Overriding Middleware Failure Responses
ZinTrust middleware returns a structured failure payload by default and keeps the middleware-provided status code unless a custom responder changes it:
json
{
"error": {
"code": "SOME_ERROR_CODE",
"message": "Human readable message"
}
}For auth and jwt middleware, the default unauthorized status remains 401.

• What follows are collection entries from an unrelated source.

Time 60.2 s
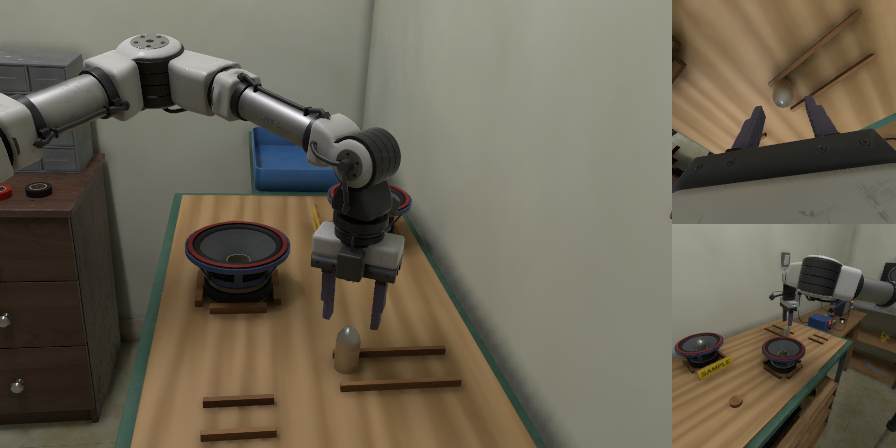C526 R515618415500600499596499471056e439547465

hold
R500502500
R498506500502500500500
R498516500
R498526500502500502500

The supported extension point is the responder contract exposed through middleware configuration. A responder can:
- keep the default status and only reshape the body
- replace both the public body shape and the HTTP status when a project needs a different contract
Example:
ts
// app/Middleware/AuthFailureResponder.ts
import type { MiddlewareFailureResponder } from '@zintrust/core';
export const authFailureResponder: MiddlewareFailureResponder = async (_req, res, context) => {
res.setStatus(403).json({
message: 'Unauthorized',
status: 403,
ty: 'OT',
reason: context.reason,
});
};Then wire it through project middleware config:
ts
// config/middleware.ts
import { authFailureResponder } from '@app/Middleware/AuthFailureResponder';
export default {
responders: {
auth: authFailureResponder,
jwt: authFailureResponder,
},
};Notes:
- the root package exports
defaultMiddlewareFailureResponder,respondWithMiddlewareFailure, and the responder types - the root package does not currently export
createDefaultMiddlewareFailureBody - there is no public
MiddlewareFailureResponder.create(...)helper on the root package - prefer responders for app-level customization instead of patching installed core middleware files
If you need to keep the default 401, simply write your responder with context.statusCode instead of replacing it.